My dad raised prize-winning camellias in a greenhouse behind our home. We cut some of his blooms and tossed them in the grave.

My dad told me he had no regrets. "I've had a good life," he said. "The Lord's been good to me. Nell's looked after me well."

If you've got to die, you might as well go with no regrets.

MAKING YOUR FINAL PLANS

Stuart Watson says to do it now - do not wait:

Have "the talk" about what you want to do with your remains. It's not morbid. It's practical. And it's loving.

Consider organ donation. Your death could save another life.

Fill out a living will or advance health care directive and get it signed and witnessed and notarized. This doesn't need to involve hiring an expensive lawyer to be legally binding. The North Carolina Secretary of State has a website with the forms available for free. You can file them online for $10. www.nclifelinks.org.

Write the obituary and have it edited by someone who knows you and loves you and can gently encourage you to brag more - or less.

Do you want flowers or a donation to charity in your name? If so, which charity?

Draft a will. Interview attorneys. You probably want to say who gets what, and you probably don't want to leave your loved ones with a big mess or a bitter and expensive court fight.

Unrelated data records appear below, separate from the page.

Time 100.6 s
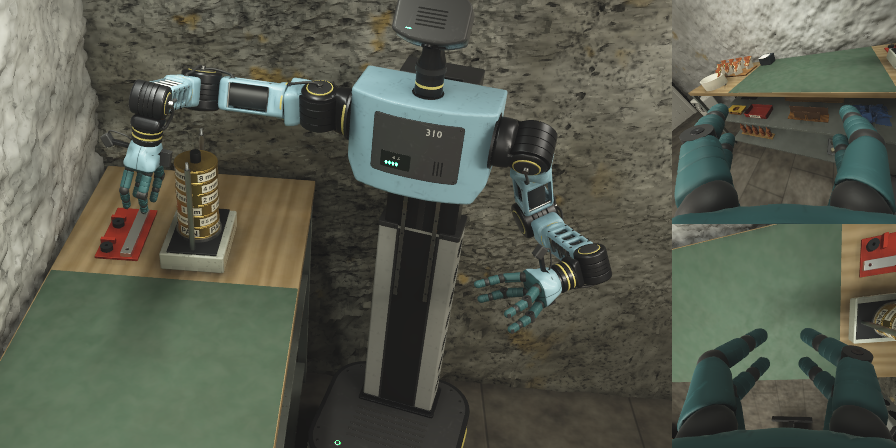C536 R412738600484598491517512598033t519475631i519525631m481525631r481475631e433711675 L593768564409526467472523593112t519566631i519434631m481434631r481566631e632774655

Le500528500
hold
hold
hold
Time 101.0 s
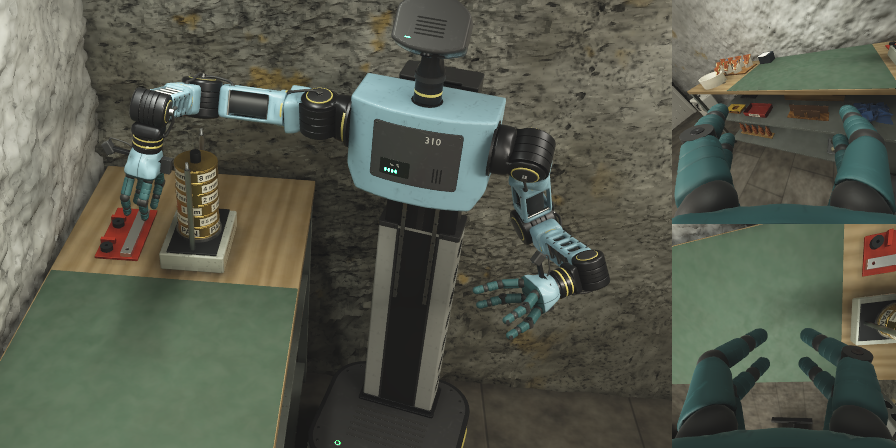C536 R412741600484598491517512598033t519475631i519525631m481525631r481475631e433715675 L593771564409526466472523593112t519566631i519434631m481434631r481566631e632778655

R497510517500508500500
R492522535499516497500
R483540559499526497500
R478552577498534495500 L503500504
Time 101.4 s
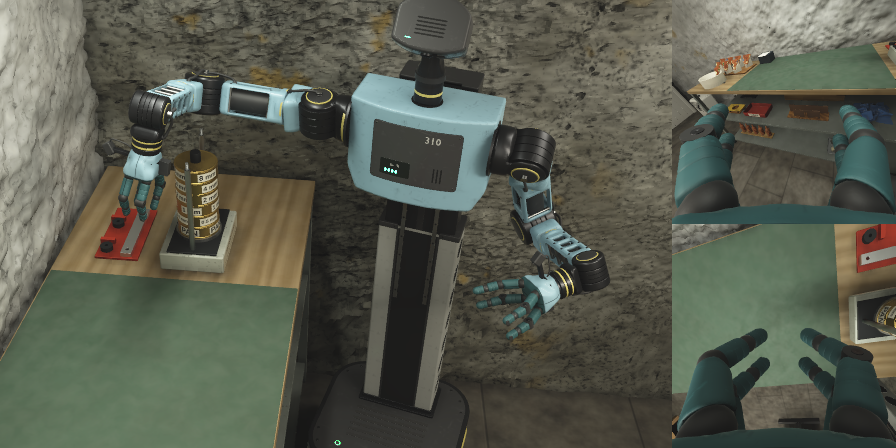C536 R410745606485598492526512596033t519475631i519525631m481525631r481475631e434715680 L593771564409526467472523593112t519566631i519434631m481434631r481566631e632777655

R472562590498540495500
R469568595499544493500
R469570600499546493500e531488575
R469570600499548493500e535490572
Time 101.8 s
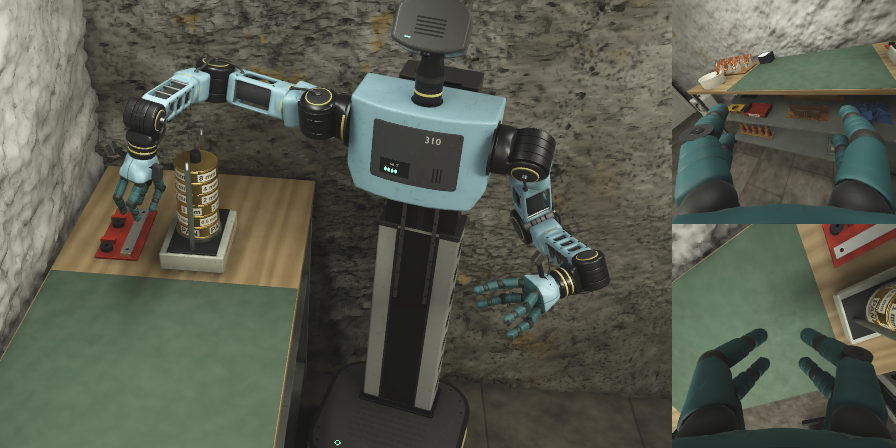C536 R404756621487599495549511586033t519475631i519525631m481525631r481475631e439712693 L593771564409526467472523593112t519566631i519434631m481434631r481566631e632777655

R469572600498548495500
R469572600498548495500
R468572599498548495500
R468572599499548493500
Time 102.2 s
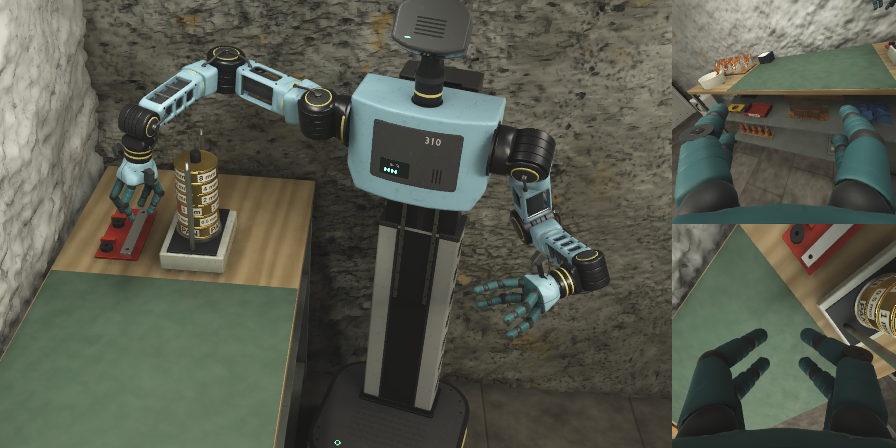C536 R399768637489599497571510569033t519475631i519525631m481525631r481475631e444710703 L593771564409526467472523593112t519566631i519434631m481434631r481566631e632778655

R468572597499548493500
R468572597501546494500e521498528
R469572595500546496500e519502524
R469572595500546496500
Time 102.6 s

Consider calling the Funeral Consumer's Alliance, www.funerals.org, or shopping for caskets, urns, funeral homes or other major expenses so you'll know who to call when the time comes. It can save thousands of dollars and a lot of heartache for the family during a tremendously stressful time.

Store your documentation with a person or in a place where your next-of-kin will be able to immediately lay hands on it when the time comes.

Stuart Watson is an investigative reporter for WCNC-TV, the Observer's news partner.